(310e) Role of RhoGTPase and Cellular Contractility On Non-Viral Gene Transfer

Dhaliwal, A. - Presenter, University of California-Los Angeles

Gene delivery has widespread applications in gene therapy and regenerative medicine. However, non-viral gene delivery is severely limited by efficiency in vivo. Past studies aiming to improve the efficiency of non-viral gene delivery have focused on improving the vector system, while the microenvironment where the cells reside is typically neglected. Previously we have shown that density as well as identity of structural proteins like vitronectin, laminin, collagen I and IV, and fibronectin, in the cell environment can modulate gene expression for D1 mesenchymal cells. This indicates that differences in intracellular trafficking might be responsible for the differences in gene expression seen for different protein densities. Previous studies have correlated the extent of cell area to myosin light chain phosphorylation, integrin expression and to the level of active RhoGTPases in the cell.
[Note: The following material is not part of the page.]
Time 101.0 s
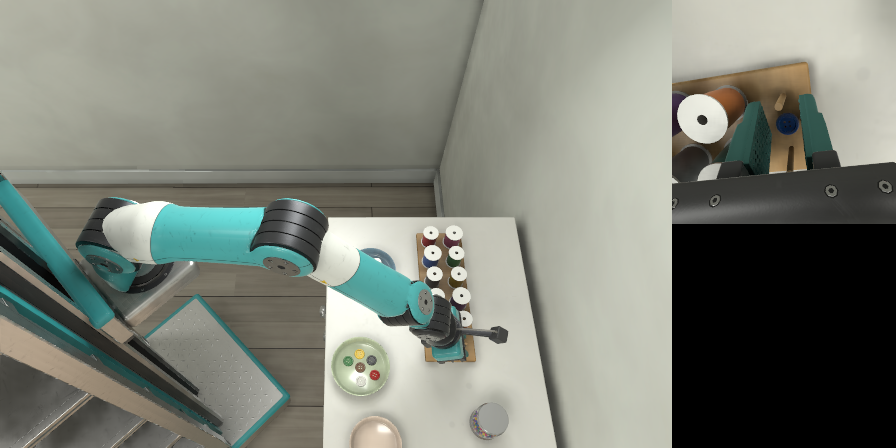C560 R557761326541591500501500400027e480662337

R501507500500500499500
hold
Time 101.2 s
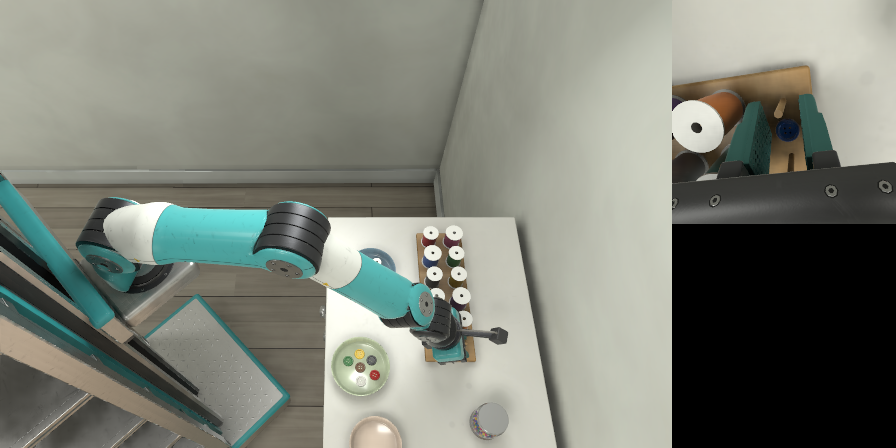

Here, we demonstrate that RhoGTPase and the contractility pathway is activated in response to ECM structural proteins and that its activation affects polyplex internalization and overall gene transfer efficiency. The investigation of the effects of the cellular microenvironment on non-viral gene transfer will result into a comprehensive understanding of the limitations of gene transfer, which could further improve the current methods and vectors used for non-viral gene delivery.